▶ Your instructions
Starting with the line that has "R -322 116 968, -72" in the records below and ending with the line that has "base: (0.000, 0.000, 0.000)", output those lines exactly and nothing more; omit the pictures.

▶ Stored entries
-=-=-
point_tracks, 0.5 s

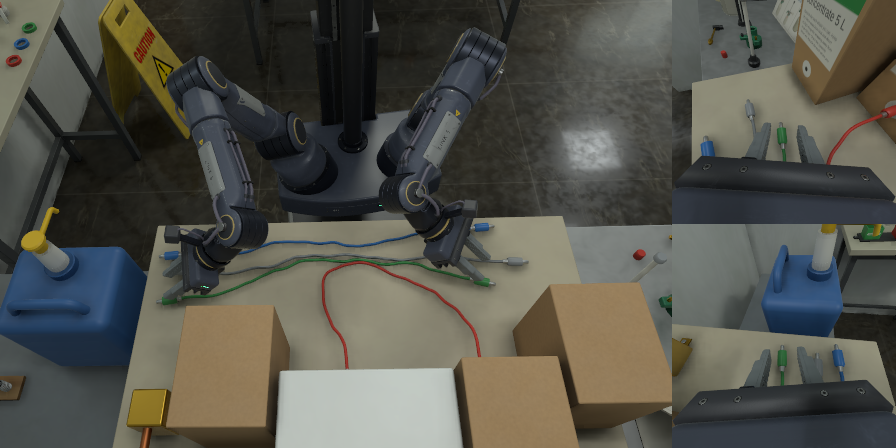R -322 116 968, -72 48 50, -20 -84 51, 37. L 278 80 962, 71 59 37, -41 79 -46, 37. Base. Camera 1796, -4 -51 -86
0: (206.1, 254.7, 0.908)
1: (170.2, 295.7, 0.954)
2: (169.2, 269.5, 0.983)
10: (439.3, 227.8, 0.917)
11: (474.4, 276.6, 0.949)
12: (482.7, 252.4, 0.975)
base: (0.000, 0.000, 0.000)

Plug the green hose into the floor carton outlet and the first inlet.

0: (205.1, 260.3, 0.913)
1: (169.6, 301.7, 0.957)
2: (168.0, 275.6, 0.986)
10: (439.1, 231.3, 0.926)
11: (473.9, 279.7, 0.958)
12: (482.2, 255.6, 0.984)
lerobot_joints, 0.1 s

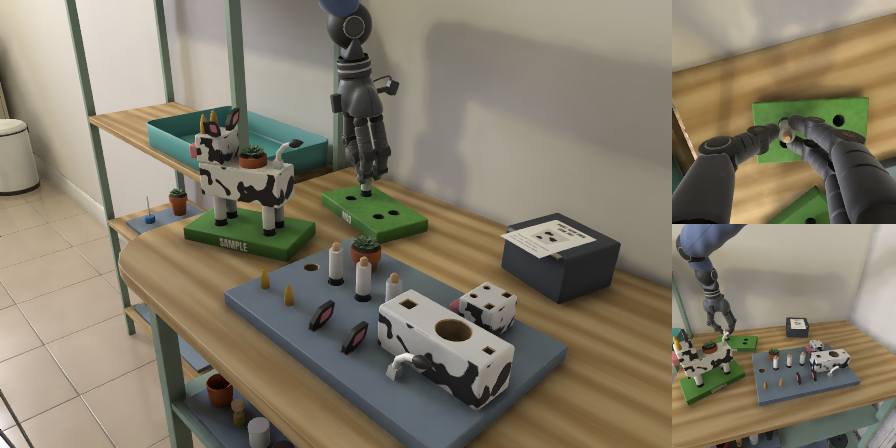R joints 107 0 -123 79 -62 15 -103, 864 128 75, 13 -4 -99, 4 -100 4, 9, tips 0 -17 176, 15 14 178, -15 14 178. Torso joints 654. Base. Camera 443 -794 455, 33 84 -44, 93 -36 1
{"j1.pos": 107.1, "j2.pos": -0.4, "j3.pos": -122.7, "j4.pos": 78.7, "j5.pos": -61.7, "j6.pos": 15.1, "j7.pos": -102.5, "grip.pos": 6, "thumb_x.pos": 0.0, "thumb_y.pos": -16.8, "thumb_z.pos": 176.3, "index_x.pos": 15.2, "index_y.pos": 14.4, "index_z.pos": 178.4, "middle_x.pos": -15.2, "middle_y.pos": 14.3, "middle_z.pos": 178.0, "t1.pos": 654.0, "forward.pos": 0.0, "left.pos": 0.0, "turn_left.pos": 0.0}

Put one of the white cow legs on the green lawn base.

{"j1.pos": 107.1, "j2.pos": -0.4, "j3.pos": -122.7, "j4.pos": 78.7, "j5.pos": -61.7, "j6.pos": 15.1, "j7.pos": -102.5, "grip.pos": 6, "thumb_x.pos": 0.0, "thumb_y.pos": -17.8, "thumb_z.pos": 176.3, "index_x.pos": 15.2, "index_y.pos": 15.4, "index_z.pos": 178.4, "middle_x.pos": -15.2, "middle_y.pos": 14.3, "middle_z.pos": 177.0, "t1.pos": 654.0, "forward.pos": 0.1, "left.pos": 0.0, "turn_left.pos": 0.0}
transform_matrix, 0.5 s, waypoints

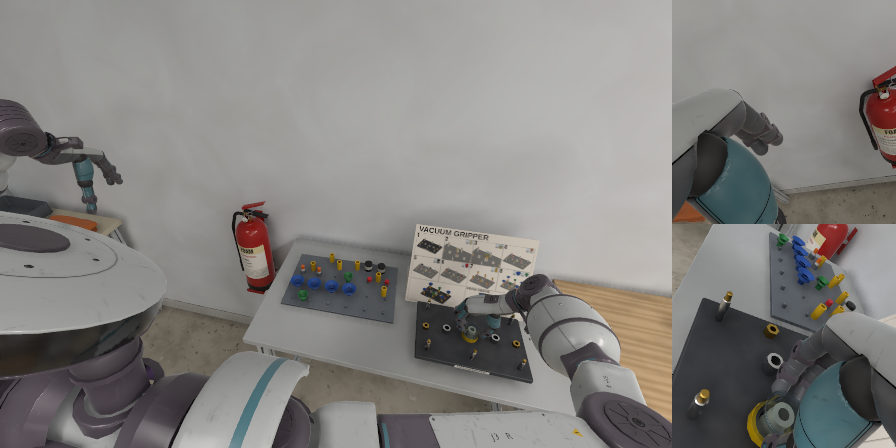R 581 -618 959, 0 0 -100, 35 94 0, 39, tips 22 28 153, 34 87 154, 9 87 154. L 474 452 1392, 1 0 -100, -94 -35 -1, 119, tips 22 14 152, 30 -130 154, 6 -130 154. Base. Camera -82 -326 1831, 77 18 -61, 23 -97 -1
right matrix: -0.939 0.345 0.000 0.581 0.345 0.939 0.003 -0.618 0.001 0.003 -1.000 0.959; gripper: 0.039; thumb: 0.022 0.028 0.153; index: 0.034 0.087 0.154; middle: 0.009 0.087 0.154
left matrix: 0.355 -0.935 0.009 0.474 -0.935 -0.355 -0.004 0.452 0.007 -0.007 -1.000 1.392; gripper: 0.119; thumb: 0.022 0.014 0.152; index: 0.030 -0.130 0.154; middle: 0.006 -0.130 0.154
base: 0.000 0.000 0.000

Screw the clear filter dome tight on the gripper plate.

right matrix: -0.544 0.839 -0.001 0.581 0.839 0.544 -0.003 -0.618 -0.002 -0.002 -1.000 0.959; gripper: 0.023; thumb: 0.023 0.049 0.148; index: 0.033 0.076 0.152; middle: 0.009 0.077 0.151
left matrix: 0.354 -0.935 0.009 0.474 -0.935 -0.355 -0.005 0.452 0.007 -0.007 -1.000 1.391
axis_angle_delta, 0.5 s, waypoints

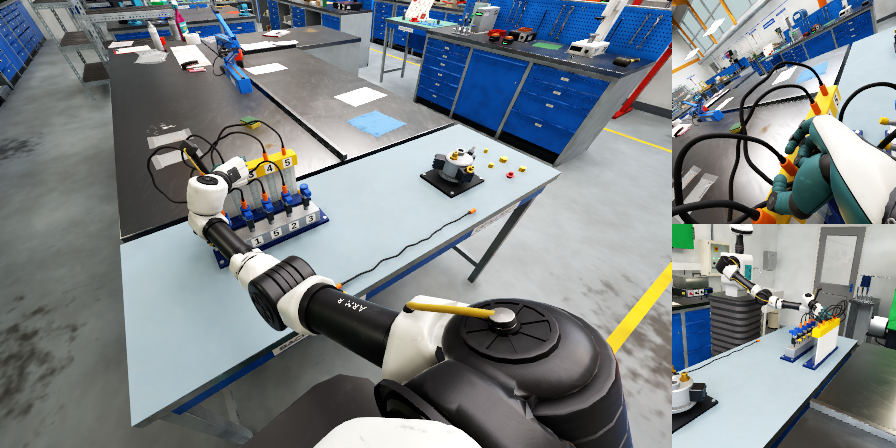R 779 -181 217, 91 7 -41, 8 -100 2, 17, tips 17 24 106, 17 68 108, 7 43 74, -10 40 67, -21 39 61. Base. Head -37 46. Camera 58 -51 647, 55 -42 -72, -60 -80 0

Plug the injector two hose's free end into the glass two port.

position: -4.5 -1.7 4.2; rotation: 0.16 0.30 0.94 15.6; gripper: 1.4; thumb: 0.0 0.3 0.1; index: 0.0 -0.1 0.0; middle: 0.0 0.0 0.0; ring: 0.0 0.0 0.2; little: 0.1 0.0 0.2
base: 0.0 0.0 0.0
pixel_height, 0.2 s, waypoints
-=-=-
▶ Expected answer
R -322 116 968, -72 48 50, -20 -84 51, 37. L 278 80 962, 71 59 37, -41 79 -46, 37. Base. Camera 1796, -4 -51 -86
0: (206.1, 254.7, 0.908)
1: (170.2, 295.7, 0.954)
2: (169.2, 269.5, 0.983)
10: (439.3, 227.8, 0.917)
11: (474.4, 276.6, 0.949)
12: (482.7, 252.4, 0.975)
base: (0.000, 0.000, 0.000)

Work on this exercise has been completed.